WHAT CAN TODAY’S QUEER MOVEMENT LEARN FROM 1970S GAY LIBERATION?
There are some legacies from the gay liberation period that are worth recalling: above all, the insistence that our liberation was connected with the call for a more just society for everyone — intersectionality, before the term was coined. Coming out is important, but it is insufficient as the basis for an ethical political stance; I feel no political allegiance with those openly gay members of parliament who support our ongoing torture of asylum seekers in Nauru and Manus. And while diversity — racial, gender, sexuality, class — is clearly important, it’s not a sufficient basis for a political stance.

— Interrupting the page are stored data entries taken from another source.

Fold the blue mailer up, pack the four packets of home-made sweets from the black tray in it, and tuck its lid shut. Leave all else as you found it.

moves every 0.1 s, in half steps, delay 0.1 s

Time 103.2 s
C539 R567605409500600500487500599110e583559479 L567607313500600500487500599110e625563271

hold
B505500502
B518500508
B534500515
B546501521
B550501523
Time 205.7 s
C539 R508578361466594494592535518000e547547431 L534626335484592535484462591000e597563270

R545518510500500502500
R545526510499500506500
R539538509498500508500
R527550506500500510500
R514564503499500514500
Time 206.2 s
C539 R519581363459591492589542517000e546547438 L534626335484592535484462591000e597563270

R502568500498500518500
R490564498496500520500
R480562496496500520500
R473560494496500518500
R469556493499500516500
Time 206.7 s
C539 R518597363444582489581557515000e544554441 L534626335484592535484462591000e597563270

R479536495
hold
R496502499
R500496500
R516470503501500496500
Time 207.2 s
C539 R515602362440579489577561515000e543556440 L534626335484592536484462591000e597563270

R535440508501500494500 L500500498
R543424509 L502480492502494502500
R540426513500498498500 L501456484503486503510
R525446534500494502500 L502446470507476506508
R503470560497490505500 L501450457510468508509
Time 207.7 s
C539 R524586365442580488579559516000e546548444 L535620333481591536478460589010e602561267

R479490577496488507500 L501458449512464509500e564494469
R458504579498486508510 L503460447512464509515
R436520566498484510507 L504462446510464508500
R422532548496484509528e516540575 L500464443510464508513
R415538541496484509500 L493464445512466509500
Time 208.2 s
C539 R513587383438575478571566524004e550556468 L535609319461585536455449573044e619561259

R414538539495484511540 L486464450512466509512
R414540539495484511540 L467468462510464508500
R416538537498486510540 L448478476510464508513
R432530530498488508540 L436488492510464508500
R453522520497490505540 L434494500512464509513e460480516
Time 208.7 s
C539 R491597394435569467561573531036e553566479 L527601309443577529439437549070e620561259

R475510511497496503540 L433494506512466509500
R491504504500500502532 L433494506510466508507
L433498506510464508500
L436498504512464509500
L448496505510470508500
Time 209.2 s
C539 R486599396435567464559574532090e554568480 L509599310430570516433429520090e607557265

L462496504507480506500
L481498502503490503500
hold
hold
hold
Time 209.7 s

WHAT ARE THE NEXT IMPORTANT STEPS?
Early gay liberation got some things badly wrong. We assumed that transgender desires would decline as social attitudes to sex and gender changed, but clearly this has not happened. Trans activists challenge the basic assumptions of our social arrangements more radically than the early gay movement, and gender politics have become deeply fraught. We need to distinguish between those people who express active hostility, often including real violence, towards trans folk, and people who are struggling to understand how others experience their bodies in ways for which western society makes little space.
AND WHAT’S NEXT FOR YOU?
That’s a risky question for someone in their later seventies. But I have always written about politics more broadly than sexuality, and next year have a small book coming out called The Strange Persistence of Monarchies. It was sparked by the recognition that constitutional monarchies are significant in both Europe and Asia — as well as in our own rather bizarre constitutional set up — and has been a fun lockdown project to work on.